He examined it gravely, his brows contracting, a sudden wrinkling at the corners of his lips that might have meant laughter, or disapproval, or anything.

"I thought a parsonage girl should not read it," Carol said bravely. "I've never read it myself, but I've heard about it, and parsonage girls ought to read parsonage things. Prudence says so. But—"

"But I want to know what other folks think about what I believe," said Connie. "So I'm reading it."

"What do you think of, it?" he asked quietly, and he looked very strangely at his baby daughter. It was suddenly borne in on him that this was one crisis in her growth to womanhood, and he felt a great yearning tenderness for her, in her innocence, in her dauntless courage, in her reaching ahead, always ahead! It was a crisis, and he must be very careful.

"I think it is beautiful," Connie said softly, and her lips drooped a little, and a wistful pathos crept into her voice. "It seems so sad. I keep wishing I could cry about it. There's nothing really sad in it, I think it is supposed to be rather jovial, but—it seems terrible to me, even when it is the most beautiful. Part of it I don't understand very well."

He held out a hand to Connie, and she put her own in it confidently. Carol, too, came and stood close beside him.

"Yes," he said, "it is beautiful, Connie, and it is very terrible. We can't understand it fully because we can't feel what he felt. It is a groping poem, a struggling for light when one is stumbling in darkness." He looked thoughtfully at the girls. "He was a marvelous man, that Khayyam,—years ahead of his people, and his time. He was big enough to see the idiocy of the heathen ideas of God, he was beyond them, he spurned them. But he was not quite big enough to reach out, alone, and get hold of our kind of a God. He was reaching out, he was struggling, but he couldn't quite catch hold. It is a wonderful poem. It shows the weakness, the helplessness of a gifted man who has nothing to cling to. I think it will do you good to read it, Connie.
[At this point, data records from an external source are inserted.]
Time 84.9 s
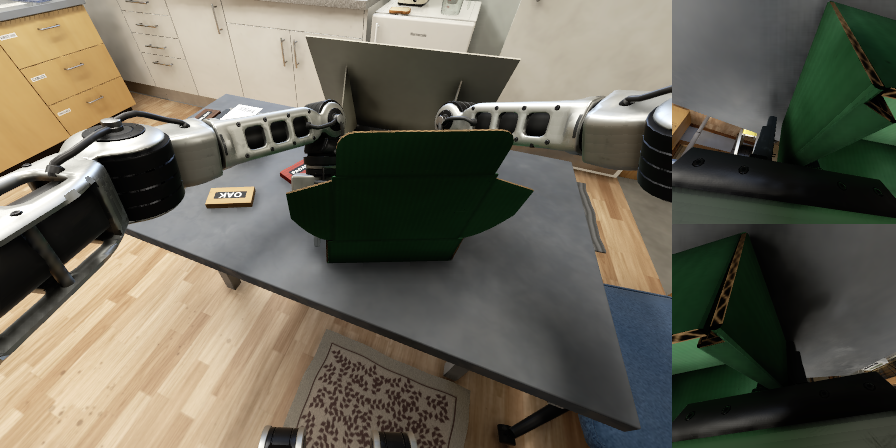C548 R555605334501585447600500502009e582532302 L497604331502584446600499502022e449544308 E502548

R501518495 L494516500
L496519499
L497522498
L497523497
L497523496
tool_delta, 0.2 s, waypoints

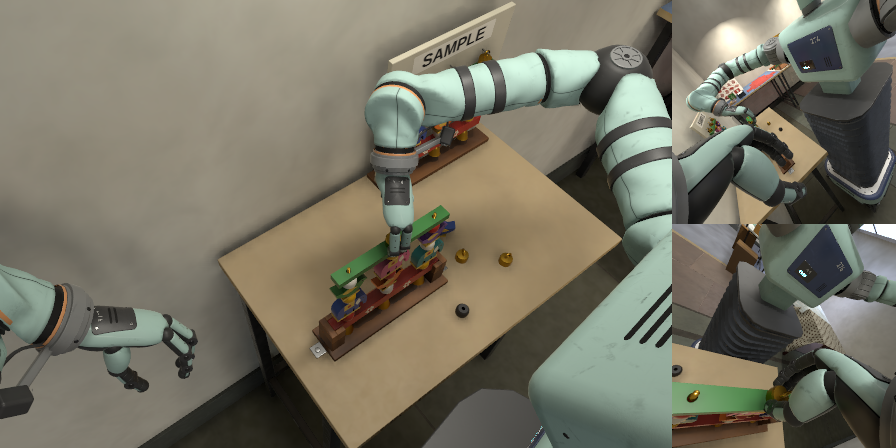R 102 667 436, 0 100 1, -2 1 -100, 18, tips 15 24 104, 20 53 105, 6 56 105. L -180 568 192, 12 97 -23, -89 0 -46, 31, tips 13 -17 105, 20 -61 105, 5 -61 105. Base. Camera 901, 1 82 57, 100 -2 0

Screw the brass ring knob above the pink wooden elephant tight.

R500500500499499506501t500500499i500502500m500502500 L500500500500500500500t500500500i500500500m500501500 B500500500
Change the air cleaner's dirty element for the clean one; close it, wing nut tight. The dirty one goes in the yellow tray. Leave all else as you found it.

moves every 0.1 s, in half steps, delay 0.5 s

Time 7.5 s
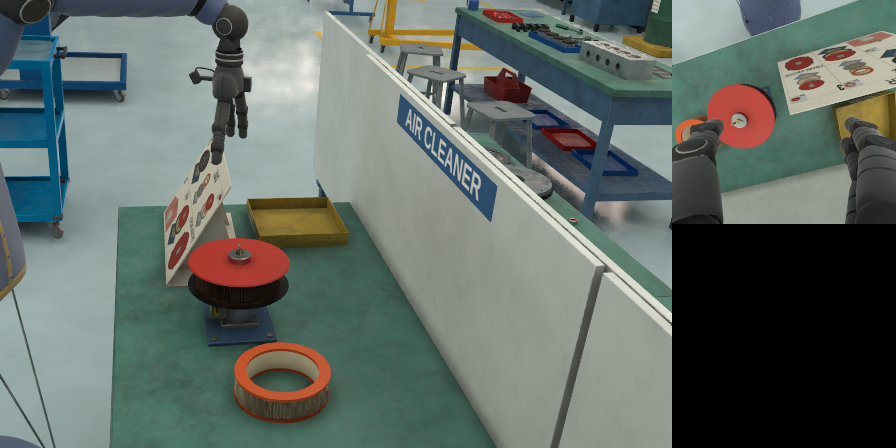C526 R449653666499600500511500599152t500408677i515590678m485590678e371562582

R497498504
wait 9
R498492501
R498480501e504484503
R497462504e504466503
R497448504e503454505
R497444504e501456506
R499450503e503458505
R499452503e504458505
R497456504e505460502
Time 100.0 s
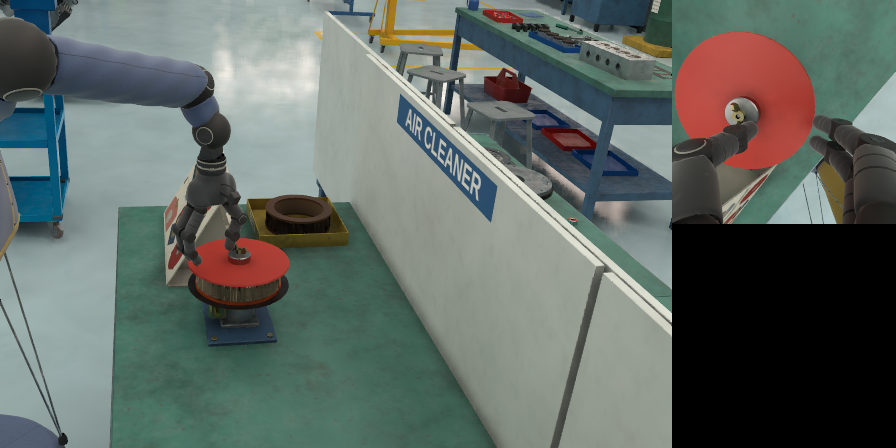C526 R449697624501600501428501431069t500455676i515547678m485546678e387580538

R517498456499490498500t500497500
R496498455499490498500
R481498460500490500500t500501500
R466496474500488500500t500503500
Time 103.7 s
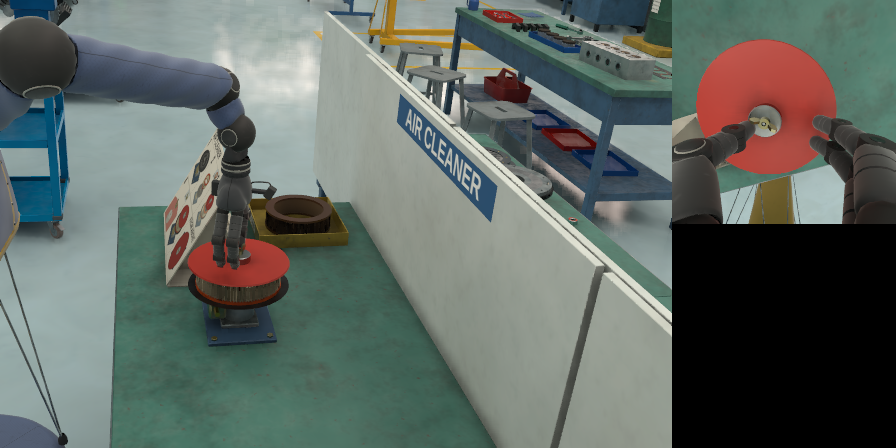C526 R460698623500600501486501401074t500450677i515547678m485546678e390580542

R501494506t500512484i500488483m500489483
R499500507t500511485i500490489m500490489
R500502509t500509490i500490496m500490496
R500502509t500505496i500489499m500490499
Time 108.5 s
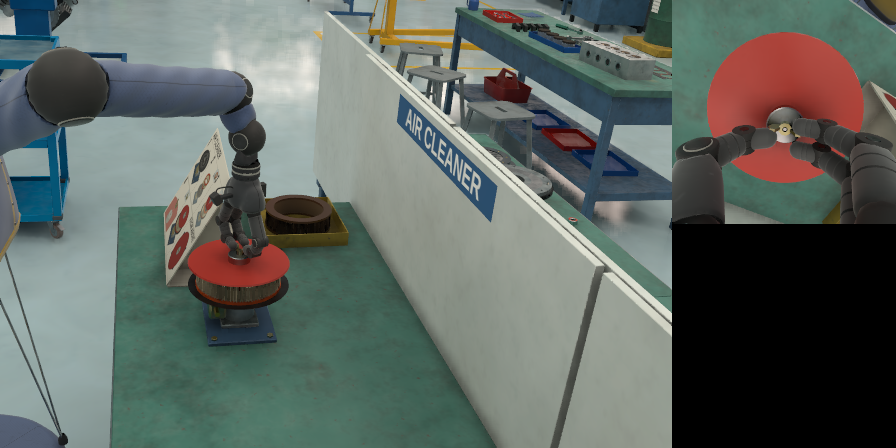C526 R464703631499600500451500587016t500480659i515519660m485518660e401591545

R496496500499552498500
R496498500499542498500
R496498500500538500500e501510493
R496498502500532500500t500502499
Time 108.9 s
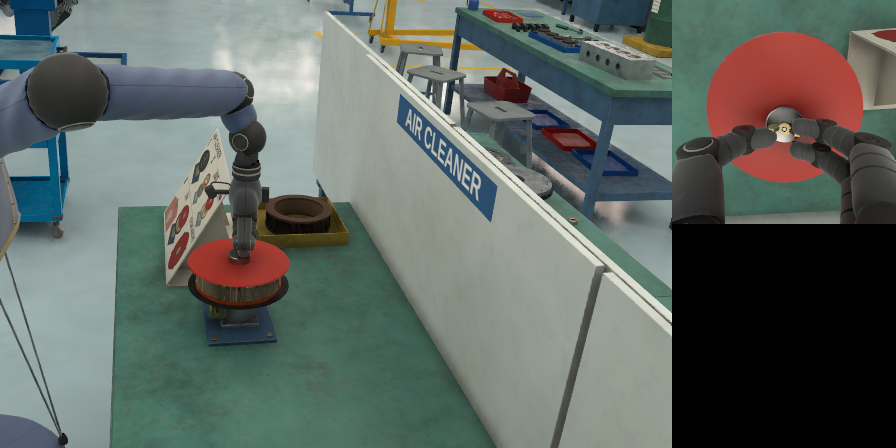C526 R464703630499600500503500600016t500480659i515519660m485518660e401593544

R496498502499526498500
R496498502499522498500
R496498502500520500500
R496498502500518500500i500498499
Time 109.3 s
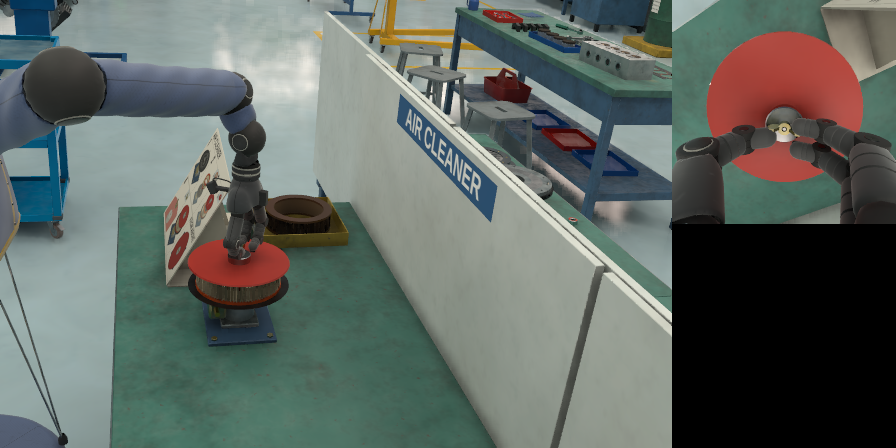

Read it again and again, and thank God, my child, that though you are only a girl, you have the very thing this man, this genius, was craving. We admire his talent, but we pity his weakness. You will feel sorry for him. You read it, too, Carol. You'll like it. We can't understand it, as I say, because we are so sure of our God, that we can't feel what he felt, having nothing. But we can feel the heart-break, the fear, the shrinking back from the Providence that he called Fate,—of course it makes you want to cry, Connie. It is the saddest poem in the world."

Connie's eyes were very bright. She winked hard a few times, choking back the rush of tears. Then with an impulsiveness she did not often show, she lifted her father's hand and kissed it passionately.

"Oh, father," she whispered, "I was so afraid—you wouldn't quite see." She kissed his hand again.

Carol looked at her sister respectfully. "Connie," she said, "I certainly beg your pardon. I just wanted to be clever, and didn't know what I was talking about. When you have finished it, give it to me, will you? I want to read it, too; I think it must be wonderful."